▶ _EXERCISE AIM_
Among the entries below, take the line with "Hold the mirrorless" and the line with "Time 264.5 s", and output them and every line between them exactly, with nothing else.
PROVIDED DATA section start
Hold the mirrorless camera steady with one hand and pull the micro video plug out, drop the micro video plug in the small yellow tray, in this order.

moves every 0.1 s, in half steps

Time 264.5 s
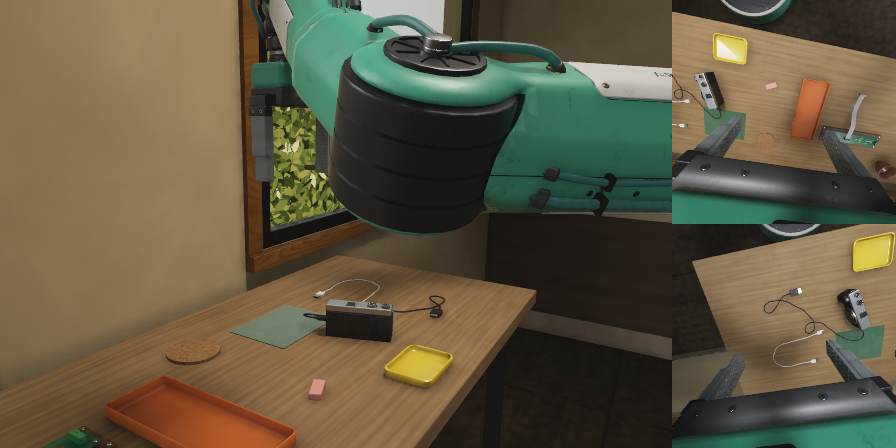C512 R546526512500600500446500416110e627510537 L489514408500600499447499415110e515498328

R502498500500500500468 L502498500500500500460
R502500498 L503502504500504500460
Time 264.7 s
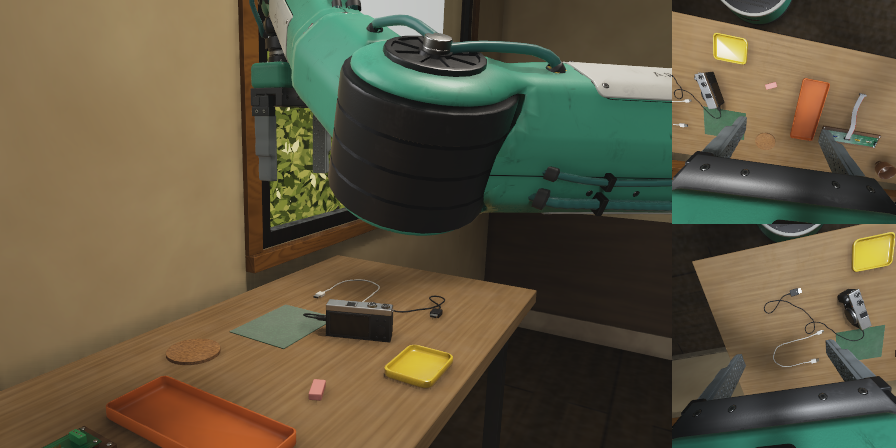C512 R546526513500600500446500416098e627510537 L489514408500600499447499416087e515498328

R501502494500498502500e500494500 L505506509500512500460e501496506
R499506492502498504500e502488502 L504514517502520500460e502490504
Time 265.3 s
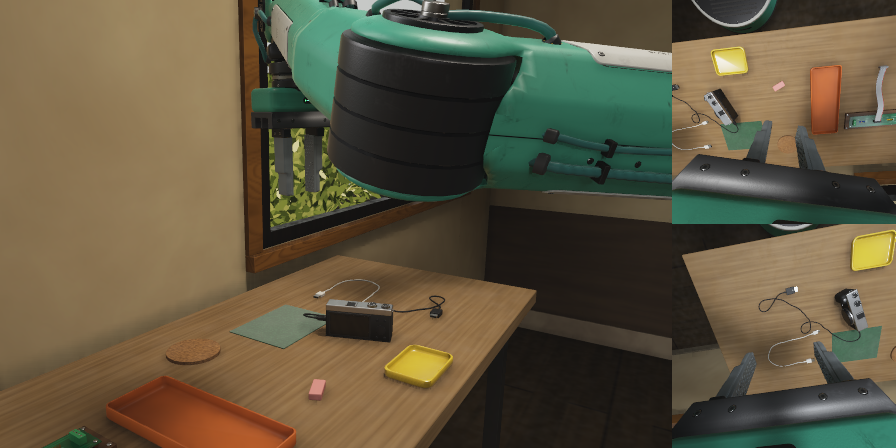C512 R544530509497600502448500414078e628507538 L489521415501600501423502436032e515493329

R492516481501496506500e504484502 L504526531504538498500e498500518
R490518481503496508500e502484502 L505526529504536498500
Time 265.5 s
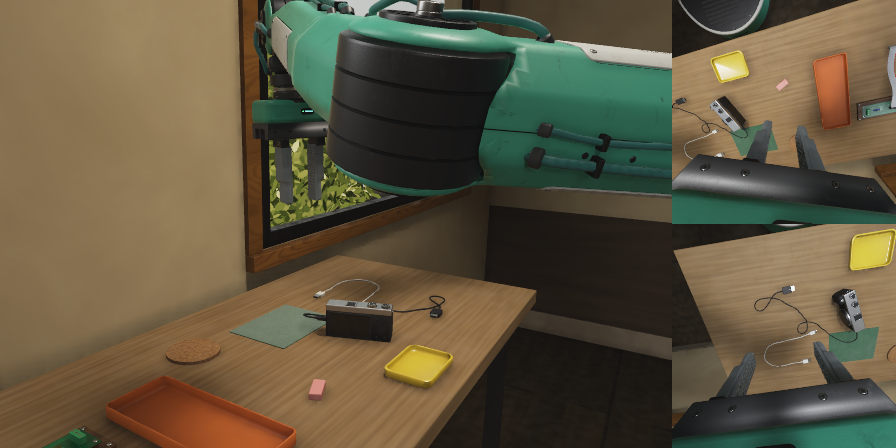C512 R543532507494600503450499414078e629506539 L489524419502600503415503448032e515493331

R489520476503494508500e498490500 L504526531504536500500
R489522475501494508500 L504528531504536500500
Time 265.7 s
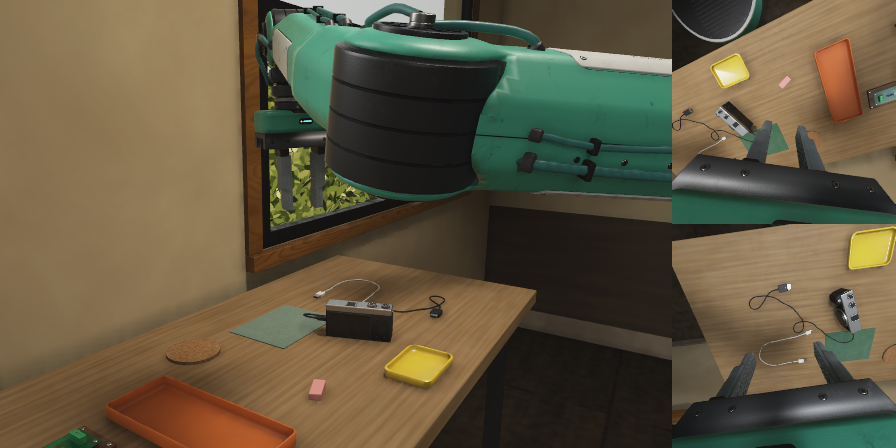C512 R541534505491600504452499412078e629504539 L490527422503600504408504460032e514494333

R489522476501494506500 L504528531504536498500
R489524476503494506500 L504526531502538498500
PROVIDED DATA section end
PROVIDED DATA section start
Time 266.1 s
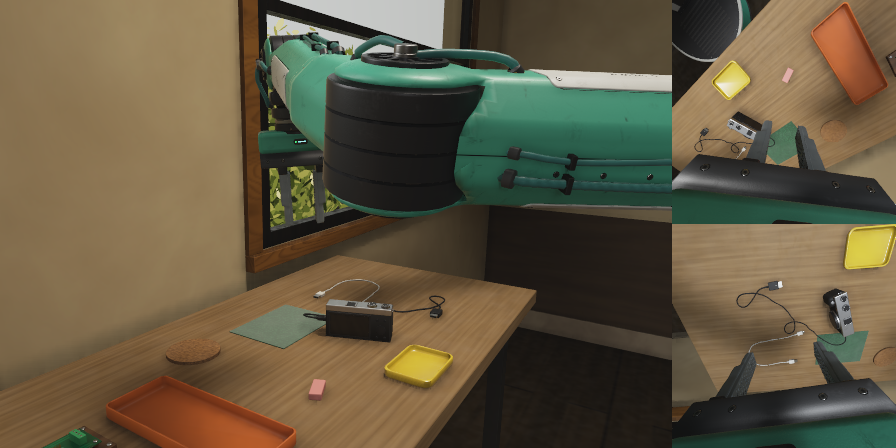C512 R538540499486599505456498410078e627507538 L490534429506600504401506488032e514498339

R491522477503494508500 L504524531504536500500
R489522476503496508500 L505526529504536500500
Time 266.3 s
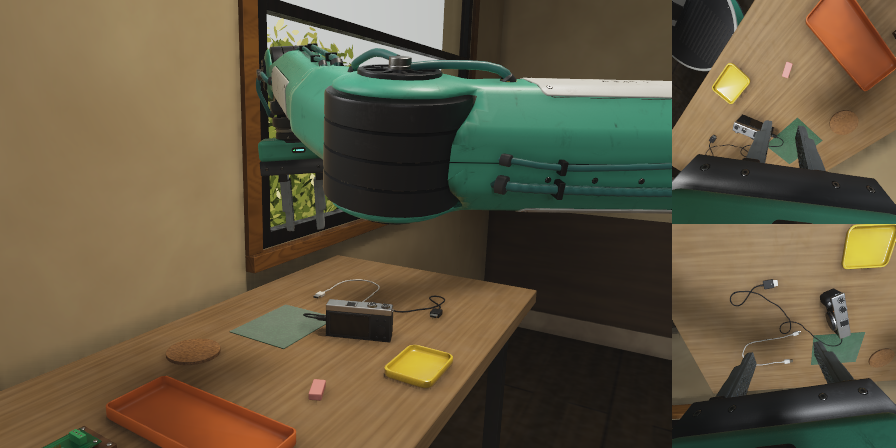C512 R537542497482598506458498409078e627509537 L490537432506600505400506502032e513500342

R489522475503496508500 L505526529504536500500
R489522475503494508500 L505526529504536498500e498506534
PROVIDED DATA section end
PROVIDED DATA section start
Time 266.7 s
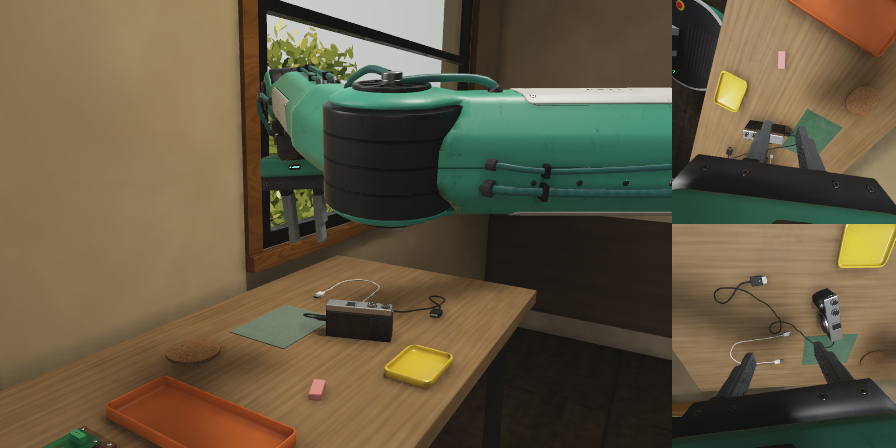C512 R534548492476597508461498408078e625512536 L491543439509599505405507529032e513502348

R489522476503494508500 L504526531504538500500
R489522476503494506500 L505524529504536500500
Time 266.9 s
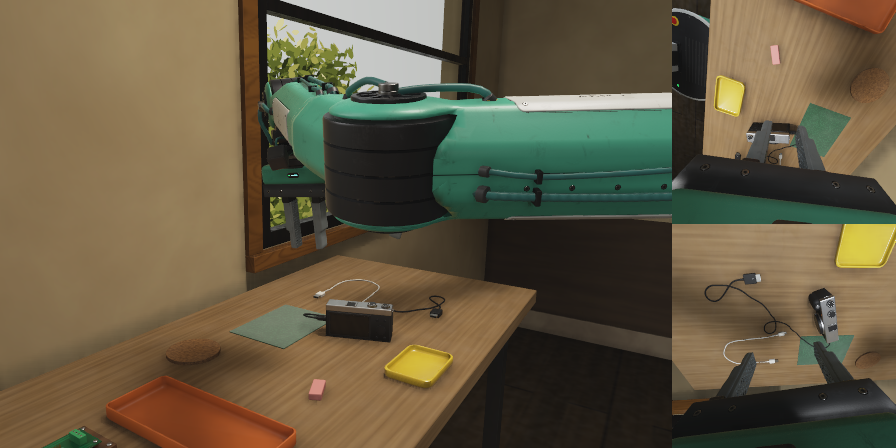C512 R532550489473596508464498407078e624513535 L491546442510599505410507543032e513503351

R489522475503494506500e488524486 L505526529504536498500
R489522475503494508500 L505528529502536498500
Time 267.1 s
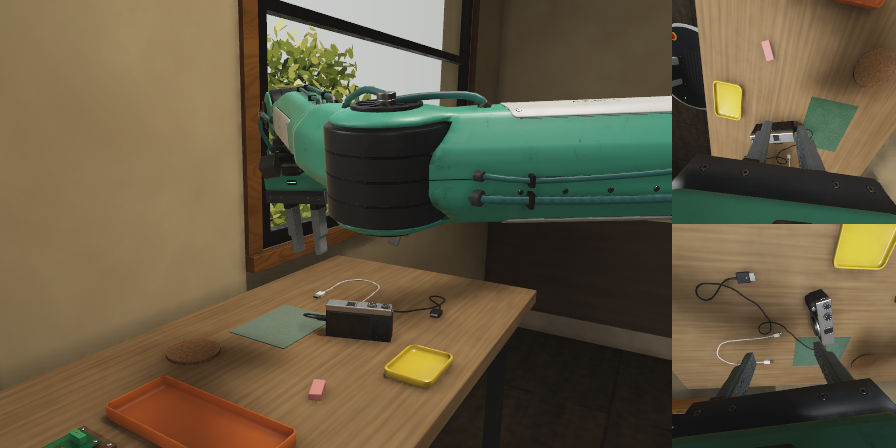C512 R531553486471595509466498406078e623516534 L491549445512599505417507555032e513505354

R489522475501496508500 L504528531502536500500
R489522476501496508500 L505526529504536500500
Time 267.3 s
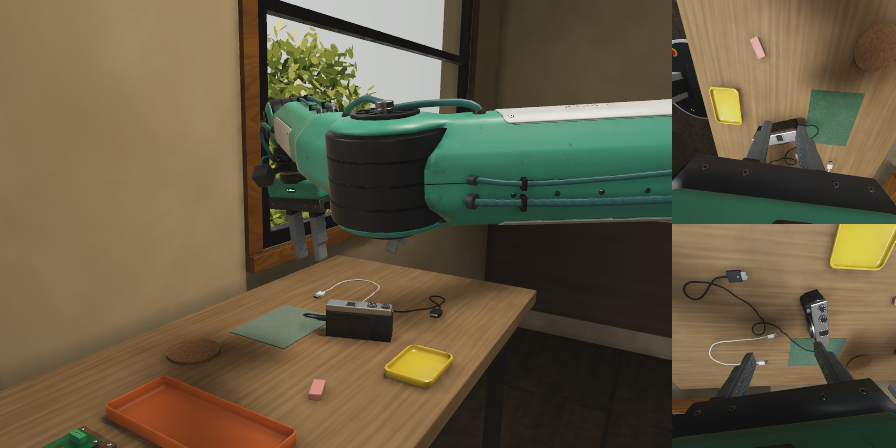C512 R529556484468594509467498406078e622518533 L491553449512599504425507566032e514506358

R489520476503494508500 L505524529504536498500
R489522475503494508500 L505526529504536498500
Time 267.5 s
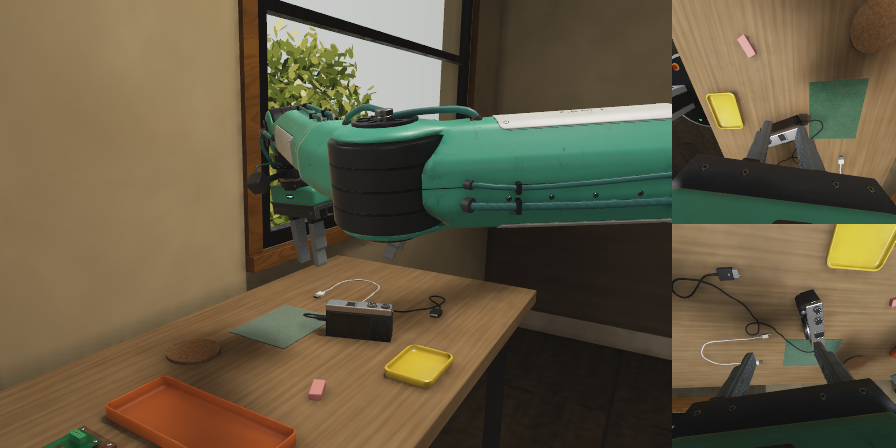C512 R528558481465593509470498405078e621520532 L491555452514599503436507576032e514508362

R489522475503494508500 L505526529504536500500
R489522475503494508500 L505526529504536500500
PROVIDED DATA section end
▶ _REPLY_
Hold the mirrorless camera steady with one hand and pull the micro video plug out, drop the micro video plug in the small yellow tray, in this order.

moves every 0.1 s, in half steps

Time 264.5 s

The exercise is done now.